The ocean’s apex predator, the orca whale, was caught teaching its kids how to kill. It sounds darker than it is, but it’s still pretty brutal.
Orcas are notorious for eating everything you’d think would prey on them, like great white sharks. They’ve even been known to chomp through blue whales, the biggest animals to ever exist. But orcas aren’t born with murder in their hearts. Their brutality is a learned behavior.
The footage, revealed by The Times, was captured as part of a BBC wildlife documentary series called Parenthood, narrated by the legendary David Attenborough and directed by Jeff Wilson. Filmed off Western Australia’s Bremer Bay using underwater gimbals and tow cams, the footage shows a momma orca schooling her pod in advanced suffocation techniques.

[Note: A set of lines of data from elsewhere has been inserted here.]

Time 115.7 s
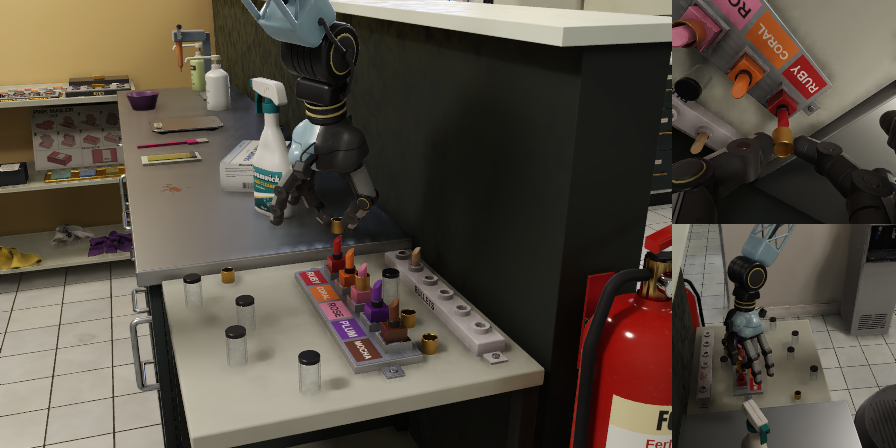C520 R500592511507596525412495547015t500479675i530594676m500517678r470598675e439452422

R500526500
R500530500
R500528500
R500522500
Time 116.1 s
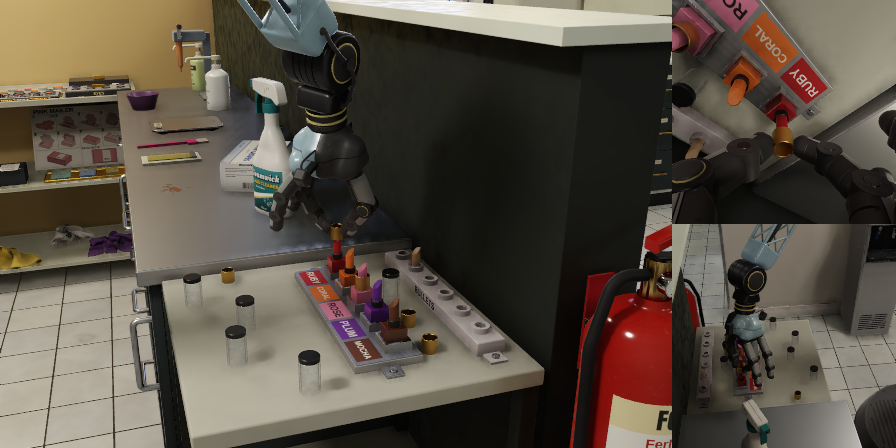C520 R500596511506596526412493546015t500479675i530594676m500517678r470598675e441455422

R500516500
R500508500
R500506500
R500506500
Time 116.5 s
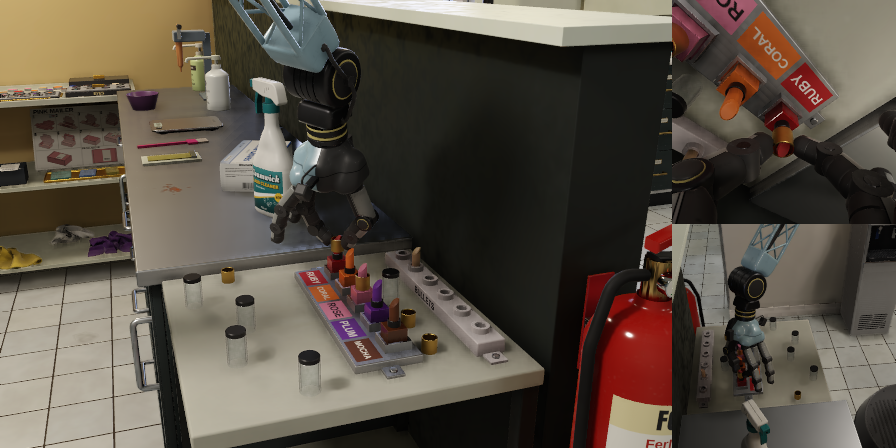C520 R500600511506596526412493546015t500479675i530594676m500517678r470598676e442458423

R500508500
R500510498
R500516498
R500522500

One orca pretends to be prey, while the others circle and shove its blowhole underwater, demonstrating exactly how they take down full-grown whales. It’s a family workshop on how to kill.
Orcas Filmed Pretending to Drown Each Other for Hunting Practice
Later in the same episode, the team films what these rehearsals were preparing for: a coordinated attack on an unsuspecting blue whale. Blue whales can famously hold their breath underwater for up to 30 minutes.
That incredible skill wasn’t enough to save it from a pod of determined, hungry orcas.
Parenthood spent three years filming across 23 countries and six continents, capturing a wide range of parenting strategies among various types of wildlife. Director Jeff Wilson told The Times that his favorite story is about an African spider that sacrifices its body to feed its young. Sounds in a heartwarming time.
The series premiered on August 3 on BBC One with no firm US release plans as of yet.